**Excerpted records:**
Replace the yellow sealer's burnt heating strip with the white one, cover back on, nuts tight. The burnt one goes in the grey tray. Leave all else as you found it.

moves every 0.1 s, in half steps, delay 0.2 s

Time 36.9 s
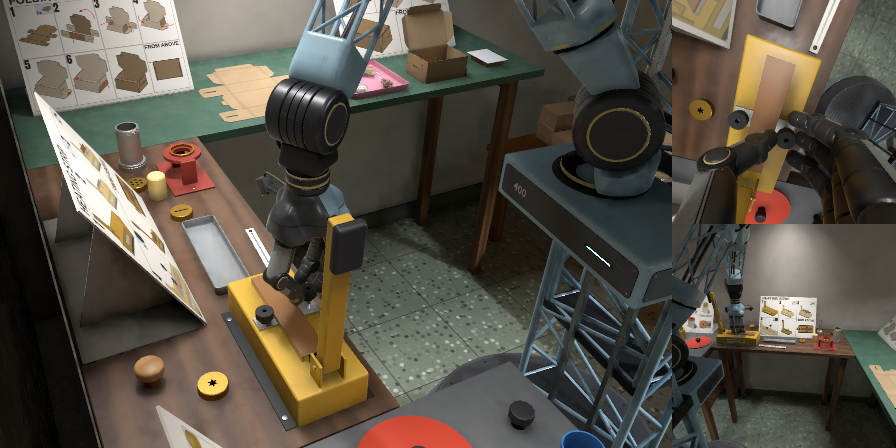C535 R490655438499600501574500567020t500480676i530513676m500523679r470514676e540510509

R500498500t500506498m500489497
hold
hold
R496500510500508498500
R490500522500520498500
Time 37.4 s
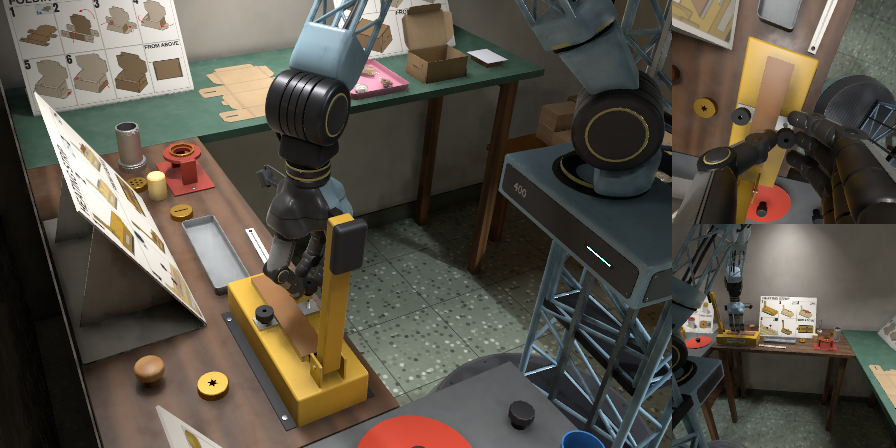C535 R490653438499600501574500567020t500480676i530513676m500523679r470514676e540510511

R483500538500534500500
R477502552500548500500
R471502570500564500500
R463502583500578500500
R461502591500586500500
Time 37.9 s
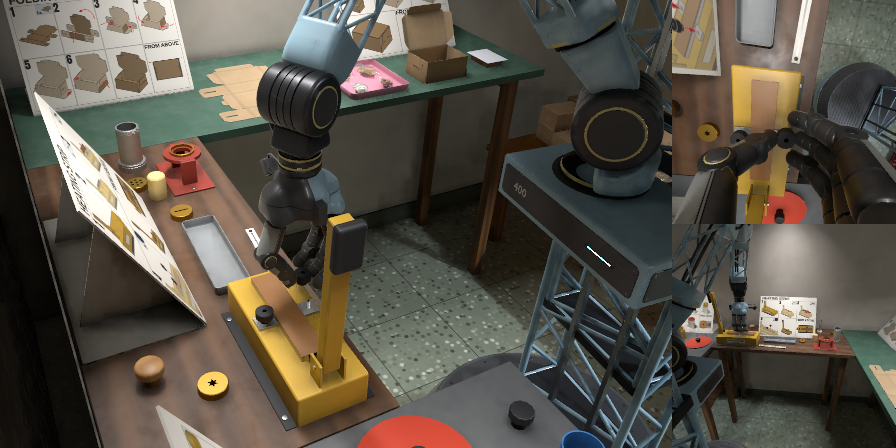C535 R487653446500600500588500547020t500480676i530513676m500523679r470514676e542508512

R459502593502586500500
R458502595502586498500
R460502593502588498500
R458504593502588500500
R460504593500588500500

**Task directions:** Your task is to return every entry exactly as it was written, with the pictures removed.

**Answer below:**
Replace the yellow sealer's burnt heating strip with the white one, cover back on, nuts tight. The burnt one goes in the grey tray. Leave all else as you found it.

moves every 0.1 s, in half steps, delay 0.2 s

Time 36.9 s
C535 R490655438499600501574500567020t500480676i530513676m500523679r470514676e540510509

R500498500t500506498m500489497
hold
hold
R496500510500508498500
R490500522500520498500
Time 37.4 s
C535 R490653438499600501574500567020t500480676i530513676m500523679r470514676e540510511

R483500538500534500500
R477502552500548500500
R471502570500564500500
R463502583500578500500
R461502591500586500500
Time 37.9 s
C535 R487653446500600500588500547020t500480676i530513676m500523679r470514676e542508512

R459502593502586500500
R458502595502586498500
R460502593502588498500
R458504593502588500500
R460504593500588500500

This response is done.